In June 1944, the concentration camp complex Kaufering was built in the area of Landsberg am Lech, consisting of eleven outposts of the Dachau concentration camp. Exploiting the labour force of predominantly Jewish forced laborers, and under the supervision of the Todt Organisation (cover name Ringeltaube), three semi-subterranean bomb-proof bunkers for German aircraft production were to be built here.
According to current knowledge, within ten months approximately 23,000 concentration camp prisoners were deported to the Kaufering concentration camp complex. 6,500 identified inmates did not survive the camp. They lie buried in mass graves near Kaufering and Landsberg.
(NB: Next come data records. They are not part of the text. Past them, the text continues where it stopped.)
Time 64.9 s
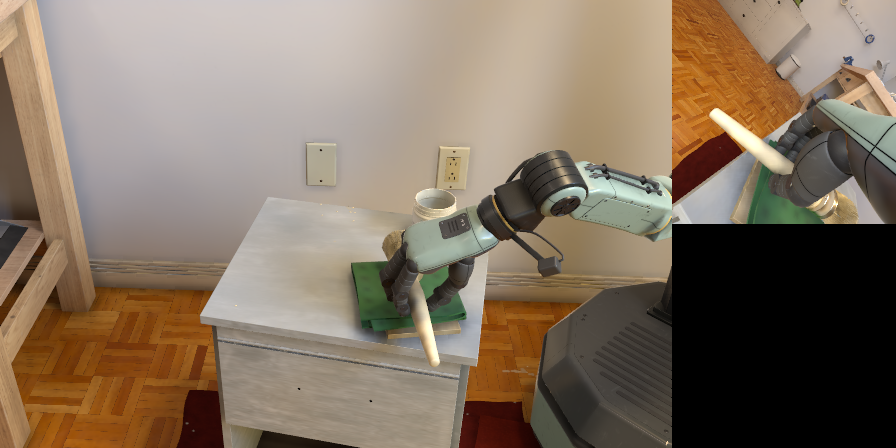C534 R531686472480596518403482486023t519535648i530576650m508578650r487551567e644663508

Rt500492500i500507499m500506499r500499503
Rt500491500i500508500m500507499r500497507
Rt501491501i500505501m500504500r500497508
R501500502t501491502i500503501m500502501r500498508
This number does not include the concentration camp prisoners „transferred“ to Auschwitz-Birkenau or other concentration camps and subsequently murdered there. Nor does it include the victims of the death march.
Today, with the exception of a few remains, almost all traces of the concentration camp complex Kaufering have disappeared. Only the former concentration camp Kaufering VII (southeast of the town of Landsberg, at Erpftinger street) still preserves some architectural and ground monuments.
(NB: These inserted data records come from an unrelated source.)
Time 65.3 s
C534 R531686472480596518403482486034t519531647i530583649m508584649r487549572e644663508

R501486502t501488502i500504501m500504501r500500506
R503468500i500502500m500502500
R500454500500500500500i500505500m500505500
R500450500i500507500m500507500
The following are listed in the Bavarian List of Monuments, as
a) architectural monument: “Former outpost Kaufering VII of the Dachau concentration camp, parts of the former camp on a quadrangular clearing in the forest; earthen huts, three still intact and several collapsed bricked pits with concrete clay tube archs, as well as excavations for 55 further earth huts; former supply buildings, foundation remains; fencing, remains of the former barbed wire fence; former buildings of the concentration camp guards, foundation remains outside the fence on the dirt road to the street Erpfing-Landsberg (1944)” and
b) ground monument: „Underground parts of the outpost Kaufering VII of the Dachau concentration camp (1944-1945)“.
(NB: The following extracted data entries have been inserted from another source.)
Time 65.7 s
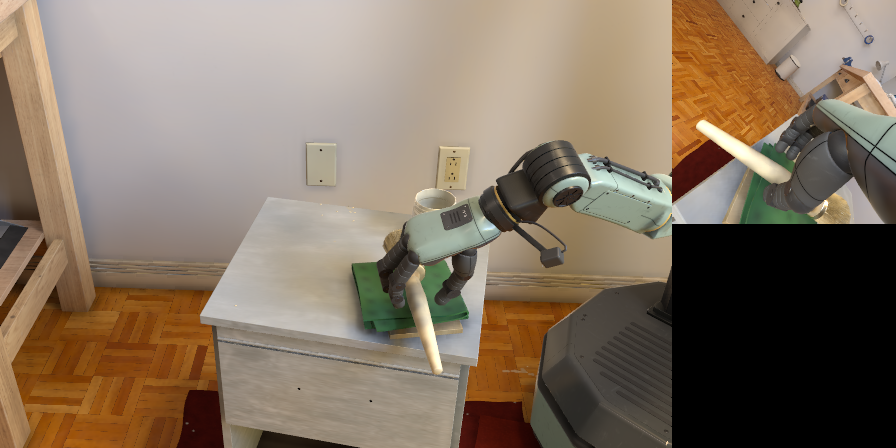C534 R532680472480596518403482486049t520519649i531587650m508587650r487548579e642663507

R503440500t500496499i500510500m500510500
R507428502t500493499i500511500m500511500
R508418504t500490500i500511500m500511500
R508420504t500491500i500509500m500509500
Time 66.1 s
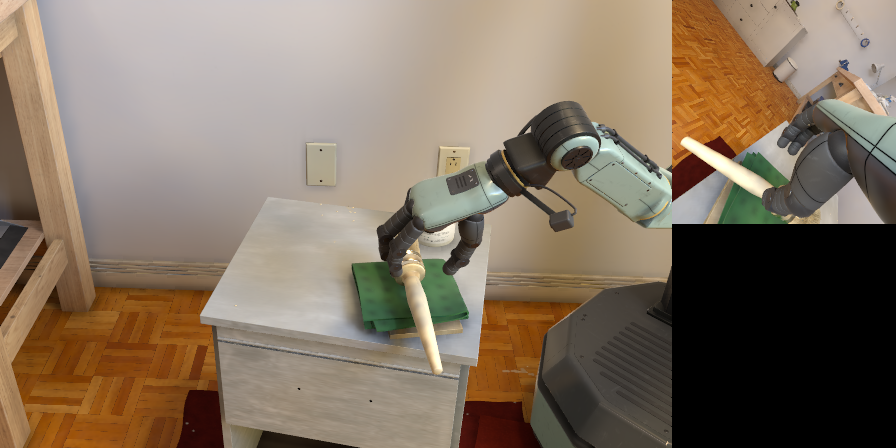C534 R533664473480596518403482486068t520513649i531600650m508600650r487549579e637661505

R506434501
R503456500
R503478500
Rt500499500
Thanks to decades of civic engagement, part of the former concentration camp Kaufering VII has been restored to a dignified state, secured for future generations and converted into a European Holocaust memorial. The monuments on the former concentration camp Kaufering VII have in the meantime been evaluated as buildings of national importance. They “contribute to shape the cultural heritage of the Federal Republic of Germany”..
At the memorial site, ten commemorative stones donated by European heads of state in memory of the deported and murdered Jews from their home countries serve as a reminder of the victims of the Kaufering concentration camp complex. Each one of these stones describes in a very individual way the meaning of the memory of the loss of the Jewish part of the respective nation.